Jess Bravin, Wall Street Journal, August 2, 2022
Dozens of major companies have asked the Supreme Court to affirm the use of racial preferences in college admissions, arguing that more diversity on campuses contributes both to commercial innovation and business success.
“Empirical studies confirm that diverse groups make better decisions thanks to increased creativity, sharing of ideas, and accuracy. And diverse groups can better understand and serve the increasingly diverse population that uses their products and services,” more than 60 companies said in one friend-of-the court brief on Monday, citing a range of research. “These benefits are not simply intangible; they translate into businesses’ bottom lines.”
Signatories to the brief titled, “major American business enterprises,” included tech companies such as Apple Inc. and Alphabet Inc.’s Google unit; manufacturers including Corning Inc. and General Motors Co., pharma and biotech companies and transportation operators such as American Airlines Group Inc. and Lyft Inc. The brief cited reports published by journals including the Academy of Management Journal, Corporate Governance, and the Review of Quantitative Finance and Accounting.
Other companies joined separate briefs supporting the colleges. No businesses filed briefs opposed to the university policies.
The Supreme Court is slated in its next term to hear separate cases challenging admissions practices at Harvard College and the University of North Carolina, private and public institutions that consider race when evaluating applicants. Admission to both universities is competitive: Harvard, the country’s oldest college, accepted 3.19% of 61,220 applicants for the class of 2026; UNC, the state’s flagship, reported an in-state acceptance rate of 42.2% and 10.5% for out-of-state students among 53,775 applications for fall 2021.
A group backed by former stockbroker Edward Blum, Students for Fair Admissions, sued Harvard and UNC alleging that their consideration of race violates constitutional equal-protection provisions. In particular, the plaintiffs allege that admissions policies provide unfair advantages to Black, Hispanic and Native American applicants over their white and Asian American counterparts.

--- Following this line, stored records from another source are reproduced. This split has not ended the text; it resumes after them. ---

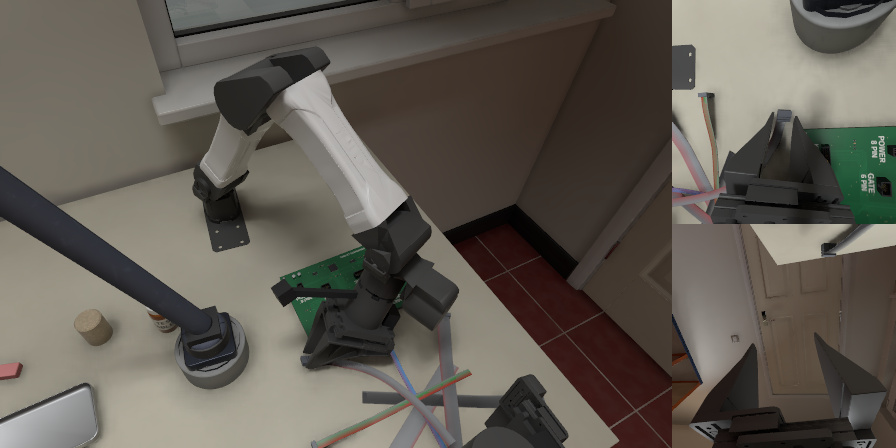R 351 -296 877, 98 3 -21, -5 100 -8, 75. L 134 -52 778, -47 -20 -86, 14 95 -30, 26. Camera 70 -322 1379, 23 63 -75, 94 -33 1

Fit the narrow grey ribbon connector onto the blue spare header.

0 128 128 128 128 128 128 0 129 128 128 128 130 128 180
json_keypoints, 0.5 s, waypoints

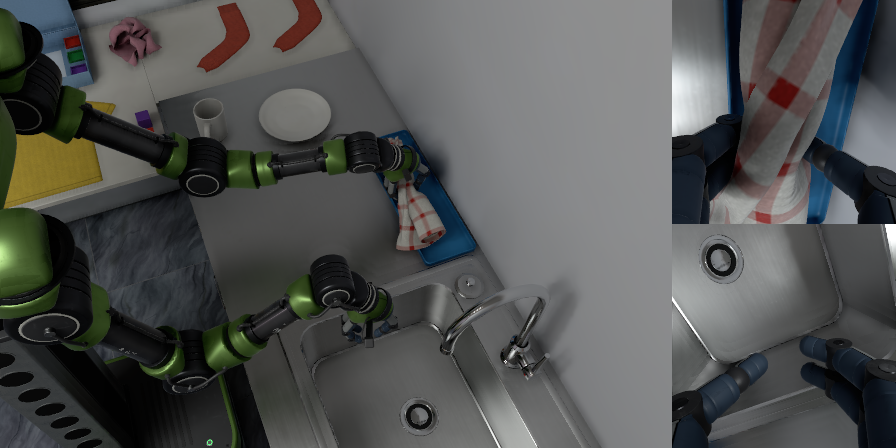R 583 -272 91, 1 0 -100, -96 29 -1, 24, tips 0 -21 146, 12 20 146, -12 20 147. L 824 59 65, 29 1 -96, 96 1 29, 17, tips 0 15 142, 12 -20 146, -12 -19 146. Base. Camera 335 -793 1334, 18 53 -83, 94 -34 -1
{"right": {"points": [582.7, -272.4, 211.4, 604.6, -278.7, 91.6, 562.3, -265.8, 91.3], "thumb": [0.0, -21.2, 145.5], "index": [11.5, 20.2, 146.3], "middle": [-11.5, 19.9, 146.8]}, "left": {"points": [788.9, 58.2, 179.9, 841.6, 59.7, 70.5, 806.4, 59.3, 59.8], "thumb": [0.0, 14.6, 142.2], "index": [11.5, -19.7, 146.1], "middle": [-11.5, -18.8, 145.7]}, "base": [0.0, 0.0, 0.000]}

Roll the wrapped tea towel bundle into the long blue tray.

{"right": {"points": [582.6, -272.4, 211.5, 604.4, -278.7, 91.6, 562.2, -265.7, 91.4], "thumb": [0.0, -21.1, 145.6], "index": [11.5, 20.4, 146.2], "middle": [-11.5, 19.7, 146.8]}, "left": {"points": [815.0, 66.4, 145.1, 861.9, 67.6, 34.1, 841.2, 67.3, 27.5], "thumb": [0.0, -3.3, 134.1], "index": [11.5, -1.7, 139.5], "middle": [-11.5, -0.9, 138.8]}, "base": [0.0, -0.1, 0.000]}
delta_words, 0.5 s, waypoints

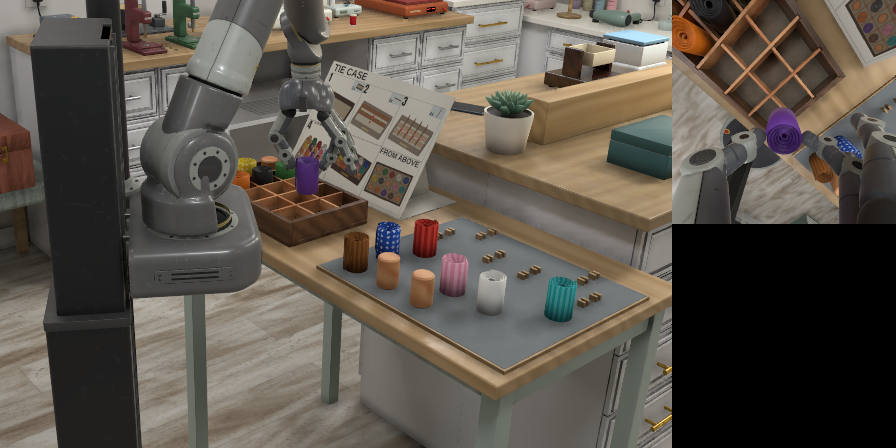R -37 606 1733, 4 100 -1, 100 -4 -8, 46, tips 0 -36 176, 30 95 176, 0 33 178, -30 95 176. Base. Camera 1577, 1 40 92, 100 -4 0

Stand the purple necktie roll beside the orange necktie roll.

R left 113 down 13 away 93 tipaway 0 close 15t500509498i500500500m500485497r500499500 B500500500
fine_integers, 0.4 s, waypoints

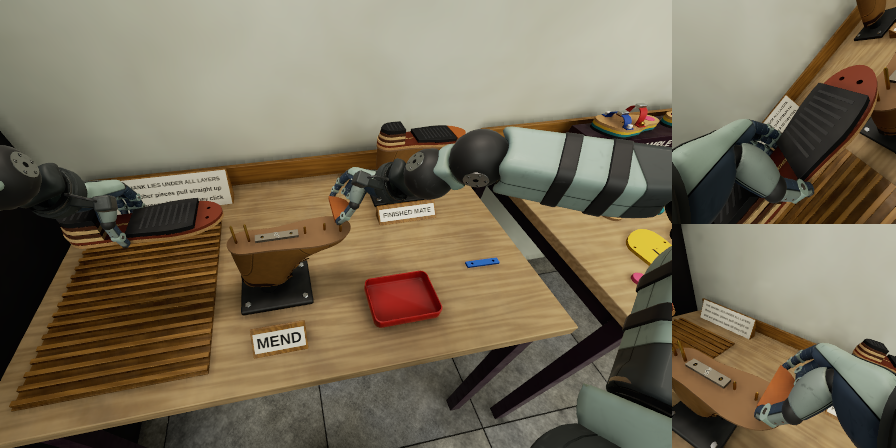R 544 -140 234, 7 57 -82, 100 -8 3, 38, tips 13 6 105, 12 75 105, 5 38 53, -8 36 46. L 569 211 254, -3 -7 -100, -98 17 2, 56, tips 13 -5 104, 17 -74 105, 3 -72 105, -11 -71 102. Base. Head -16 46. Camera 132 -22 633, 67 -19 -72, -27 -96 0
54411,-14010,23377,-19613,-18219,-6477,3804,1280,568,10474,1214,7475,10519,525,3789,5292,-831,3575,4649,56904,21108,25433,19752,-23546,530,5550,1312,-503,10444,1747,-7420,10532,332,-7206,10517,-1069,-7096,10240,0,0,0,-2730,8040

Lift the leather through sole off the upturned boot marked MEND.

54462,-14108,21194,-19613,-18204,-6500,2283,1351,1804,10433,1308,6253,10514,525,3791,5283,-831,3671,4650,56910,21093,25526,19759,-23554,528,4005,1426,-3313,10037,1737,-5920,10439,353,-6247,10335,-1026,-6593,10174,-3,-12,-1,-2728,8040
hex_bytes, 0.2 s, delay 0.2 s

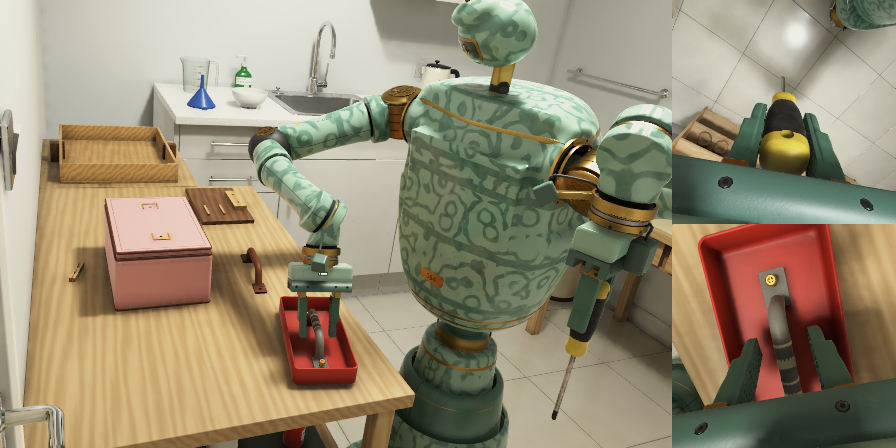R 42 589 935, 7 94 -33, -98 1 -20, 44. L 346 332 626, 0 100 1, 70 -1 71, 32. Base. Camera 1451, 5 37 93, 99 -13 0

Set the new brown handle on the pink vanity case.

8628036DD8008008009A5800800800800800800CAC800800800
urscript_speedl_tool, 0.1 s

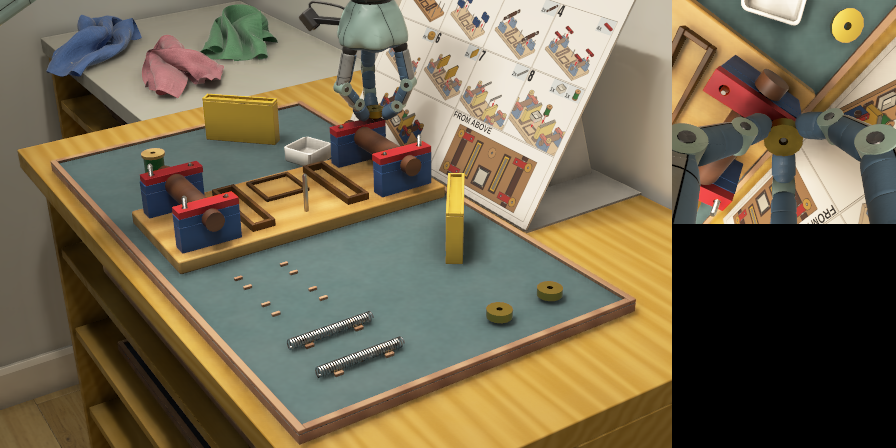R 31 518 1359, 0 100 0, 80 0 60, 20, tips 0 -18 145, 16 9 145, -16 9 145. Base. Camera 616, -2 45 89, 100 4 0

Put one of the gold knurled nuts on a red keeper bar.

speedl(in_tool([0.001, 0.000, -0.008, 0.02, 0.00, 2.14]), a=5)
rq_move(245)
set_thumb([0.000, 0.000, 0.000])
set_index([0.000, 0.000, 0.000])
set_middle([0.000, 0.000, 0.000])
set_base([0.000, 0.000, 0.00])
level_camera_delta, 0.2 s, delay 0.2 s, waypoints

Affirmative action in admissions has returned repeatedly to the Supreme Court since 1978, when in the case of Regents of the University of California v. Bakke, the court found a compelling government interest in promoting racial diversity and allowed consideration of race so long as it wasn’t through a rigid quota or hard numerical benefit.
In a 2003 decision affirming race-conscious admissions to the University of Michigan Law School, the court specifically cited briefs by major businesses attesting to the importance of diversity in the workplace.